Let $N = 2^{\text{numQubits}}$, implying any one of the possible computational basis states of our quantum computer could be the solution state $|\omega \rangle$. Grover’s algorithm proceeds as follows.
- Initialise the quantum register into a uniform superposition
$ |+\rangle = \frac{1}{\sqrt{N}} \sum\limits_x^{N} |x\rangle $ - Repeat the following steps $ \left\lceil \frac{\pi}{4} \sqrt{N} \right\rceil $ times:
- Apply the oracle $U_\omega$
- Apply the diffusion operator $2|+\rangle\langle+| \; – \; I$
- Measure the output state, to reveal $|\omega\rangle$
Implementation #
Let’s simulate it!
We first prepare the QuEST environment and our simulation parameters.
#include "QuEST.h"
int main() {
// prepare the hardware-agnostic QuEST environment
QuESTEnv env = createQuESTEnv()
// choose the system size
int numQubits = 15;
int numElems = (int) pow(2, numQubits);
// randomly choose the element for which to search
srand(time(NULL));
int omega = rand() % numElems;
// prepare our register
Qureg qureg = createQureg(numQubits, env);
// search for omega using Grover's algorithm
applyGrovers(qureg, omega);
// tidy up
destroyQureg(qureg, env);
destroyQuESTEnv(env);
return 0;
}Algorithm #
With that out of the way, Grover’s algorithm is very simple.

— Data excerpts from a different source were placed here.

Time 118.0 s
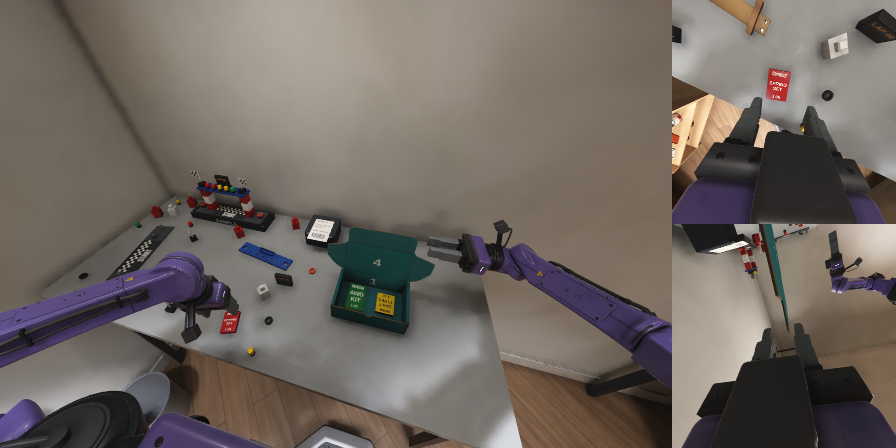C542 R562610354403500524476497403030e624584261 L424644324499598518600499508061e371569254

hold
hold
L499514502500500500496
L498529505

void applyGrovers(Qureg qureg, int omega) {
int numQubits = qureg.numQubitsRepresented;
int numElems = (int) pow(2, numQubits);
int numReps = ceil(M_PI/4 * sqrt(numElems));
// prepare |+><+|
initPlusState(qureg);
// repeatedly apply Grover's iteration
for (int r=0; r<numReps; r++) {
applyOracle(qureg, numQubits, omega);
applyDiffuser(qureg, numQubits);
}
// collapse into the output classical state
measureResult(qureg, omega);
}Oracle #
Our next task is to implement the oracle operator, which effects $$ \begin{cases} \; U_\omega |\omega \rangle = – |\omega \rangle & \\ \; U_\omega |x\rangle = \hphantom{-}|x\rangle & x \ne \omega \end{cases} $$ We could do this in a variety of ways, for example, by simply constructing a diagonal matrix which is almost identity, but flips the sign of $|\omega\rangle$
$$ U_\omega = \begin{pmatrix} 1 \\ & 1 \\ & & \ddots \\ & & & -1 \\ & & & & \ddots \\ & & & & & 1 \end{pmatrix} $$
Applying this via applyDiagonalOp would work, but would wastefully double our memory requirements.
// wasteful
int main() {
// op is just as large as qureg!
DiagonalOp op = createDiagonalOp(numQubits, env);
for (int x=0; x<numElems; x++)
op.real[x] = (x == omega)? -1 : 1;
...
}
void applyOracle(...) {
applyDiagonalOp(qureg, op);
}
Another method would be to simply manually flip the sign of the single amplitude modified by our oracle.
void applyOracle(...) {
Complex amp = getAmp(qureg, omega);
amp.real *= -1;
amp.imag *= -1;
setAmps(qureg, omega, &(amp.real), &(amp.imag), 1);
}
This works just fine, though a pedant may wish to effect the oracle with elementary unitaries, even though this requires baking-in the solution. To do so, we first appreciate that the multi-controlled phase flip (a.k.a. controlled Pauli $Z$), with matrix form
$$ cZ = \begin{pmatrix} 1 \\ & 1 \\ & & \ddots \\ & & & 1 \\ & & & & -1 \end{pmatrix} $$ is similar to our $U_{\omega}$ oracle, but it flips the sign of the $|1\dots 1\rangle$ state, instead of $|\omega\rangle$. So, we simply first transform between states $|1\dots 1\rangle \; \leftrightarrow \; |\omega\rangle$ by flipping the zero-bits of $\omega$’s binary representation. We can then flip the phase of $|1\dots 1\rangle$ before transforming back.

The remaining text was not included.